- Original authors: Ernie Lewis and Doug Wallace
- Initial release: 1998
- Written in: QBasic, MATLAB, Python, Microsoft Excel
- Available in: English
- Website: https://cdiac.ess-dive.lbl.gov/ftp/co2sys/ https://pyco2sys.readthedocs.io/en/latest/ https://ecology.wa.gov/Research-Data/Data-resources/Models-spreadsheets/Modeling-the-environment/Models-tools-for-TMDLs

= CO2SYS =

CO2SYS is a family of software programs that calculate chemical equilibria for aquatic inorganic carbon species and parameters. Their core function is to use any two of the four central inorganic carbon system parameters (pH, alkalinity, dissolved inorganic carbon, and partial pressure of carbon dioxide) to calculate various chemical properties of the system. These programs are widely used by oceanographers and limnologists to understand and predict chemical equilibria in natural waters.

== History ==
Chemical equilibria in marine and freshwater systems were calculated according to various conventions for most of the 20th century, which led to discrepancies among laboratories' calculations and limited scientific reproducibility. CO2SYS was first published by Ernie Lewis and Doug Wallace in 1998 as a DOS-interface program written in QBasic. Subsequent developments have included several MATLAB implementations, two Microsoft Excel templates, a Python package "PyCO2SYS", and an R package inspired by CO2SYS, "seacarb". Development of the various CO2SYS programs continues as of 2021 with the addition of more chemical equilibrium parameters and compatibility with a wider range of environments, e.g. anoxic waters.

== Chemical Overview ==
The aquatic inorganic carbon system is composed of the various ionic, dissolved, solid, and/or gaseous forms of carbon dioxide in water.
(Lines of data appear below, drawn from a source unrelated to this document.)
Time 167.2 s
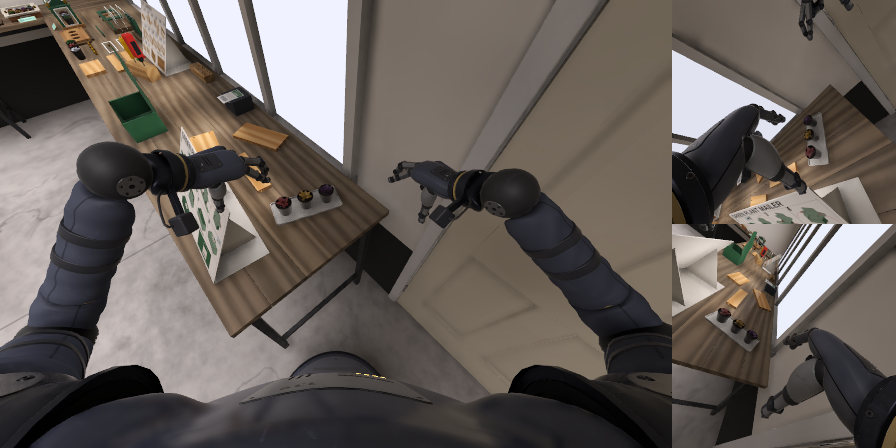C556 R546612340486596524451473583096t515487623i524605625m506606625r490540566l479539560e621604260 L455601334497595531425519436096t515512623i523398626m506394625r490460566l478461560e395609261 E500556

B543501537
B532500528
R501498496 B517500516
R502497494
These species include dissolved carbon dioxide, carbonic acid, bicarbonate anion, carbonate anion, calcium carbonate, magnesium carbonate, and others. The relative amounts of each species in a body of water depends on physical variables including temperature and salinity, as well as chemical variables like pH and gas partial pressure. Variables like alkalinity and dissolved (or total) inorganic carbon further define a mass and charge balance that constrains the total state of the system.

Given any two of the four central inorganic carbon system parameters (pH, alkalinity, dissolved inorganic carbon, partial pressure of carbon dioxide) the remainder may be derived by solving a system of equations that adhere to the principles of chemical thermodynamics.